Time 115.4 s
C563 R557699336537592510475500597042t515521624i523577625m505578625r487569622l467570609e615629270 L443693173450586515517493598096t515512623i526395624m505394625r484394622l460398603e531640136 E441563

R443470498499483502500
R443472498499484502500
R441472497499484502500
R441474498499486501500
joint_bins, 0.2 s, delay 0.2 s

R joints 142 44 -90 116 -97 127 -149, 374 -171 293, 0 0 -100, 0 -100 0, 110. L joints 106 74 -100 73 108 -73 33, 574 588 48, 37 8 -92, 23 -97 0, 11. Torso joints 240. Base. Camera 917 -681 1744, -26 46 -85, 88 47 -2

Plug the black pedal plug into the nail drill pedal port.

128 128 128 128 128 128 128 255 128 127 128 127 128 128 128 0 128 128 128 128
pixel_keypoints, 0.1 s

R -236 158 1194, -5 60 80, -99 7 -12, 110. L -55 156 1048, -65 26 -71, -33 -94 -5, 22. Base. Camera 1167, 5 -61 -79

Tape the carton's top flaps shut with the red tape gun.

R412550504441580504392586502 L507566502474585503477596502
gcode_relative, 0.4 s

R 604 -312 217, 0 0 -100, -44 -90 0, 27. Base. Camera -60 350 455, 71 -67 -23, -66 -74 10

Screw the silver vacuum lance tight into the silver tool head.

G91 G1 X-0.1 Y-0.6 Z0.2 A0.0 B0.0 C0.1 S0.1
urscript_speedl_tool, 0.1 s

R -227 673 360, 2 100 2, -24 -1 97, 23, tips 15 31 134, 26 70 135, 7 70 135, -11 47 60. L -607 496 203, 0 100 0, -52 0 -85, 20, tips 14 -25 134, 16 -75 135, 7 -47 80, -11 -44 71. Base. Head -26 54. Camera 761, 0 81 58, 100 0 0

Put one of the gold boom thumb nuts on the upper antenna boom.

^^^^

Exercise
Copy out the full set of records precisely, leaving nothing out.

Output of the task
Time 115.4 s
C563 R557699336537592510475500597042t515521624i523577625m505578625r487569622l467570609e615629270 L443693173450586515517493598096t515512623i526395624m505394625r484394622l460398603e531640136 E441563

R443470498499483502500
R443472498499484502500
R441472497499484502500
R441474498499486501500
joint_bins, 0.2 s, delay 0.2 s

R joints 142 44 -90 116 -97 127 -149, 374 -171 293, 0 0 -100, 0 -100 0, 110. L joints 106 74 -100 73 108 -73 33, 574 588 48, 37 8 -92, 23 -97 0, 11. Torso joints 240. Base. Camera 917 -681 1744, -26 46 -85, 88 47 -2

Plug the black pedal plug into the nail drill pedal port.

128 128 128 128 128 128 128 255 128 127 128 127 128 128 128 0 128 128 128 128
pixel_keypoints, 0.1 s

R -236 158 1194, -5 60 80, -99 7 -12, 110. L -55 156 1048, -65 26 -71, -33 -94 -5, 22. Base. Camera 1167, 5 -61 -79

Tape the carton's top flaps shut with the red tape gun.

R412550504441580504392586502 L507566502474585503477596502
gcode_relative, 0.4 s

R 604 -312 217, 0 0 -100, -44 -90 0, 27. Base. Camera -60 350 455, 71 -67 -23, -66 -74 10

Screw the silver vacuum lance tight into the silver tool head.

G91 G1 X-0.1 Y-0.6 Z0.2 A0.0 B0.0 C0.1 S0.1
urscript_speedl_tool, 0.1 s

R -227 673 360, 2 100 2, -24 -1 97, 23, tips 15 31 134, 26 70 135, 7 70 135, -11 47 60. L -607 496 203, 0 100 0, -52 0 -85, 20, tips 14 -25 134, 16 -75 135, 7 -47 80, -11 -44 71. Base. Head -26 54. Camera 761, 0 81 58, 100 0 0

Put one of the gold boom thumb nuts on the upper antenna boom.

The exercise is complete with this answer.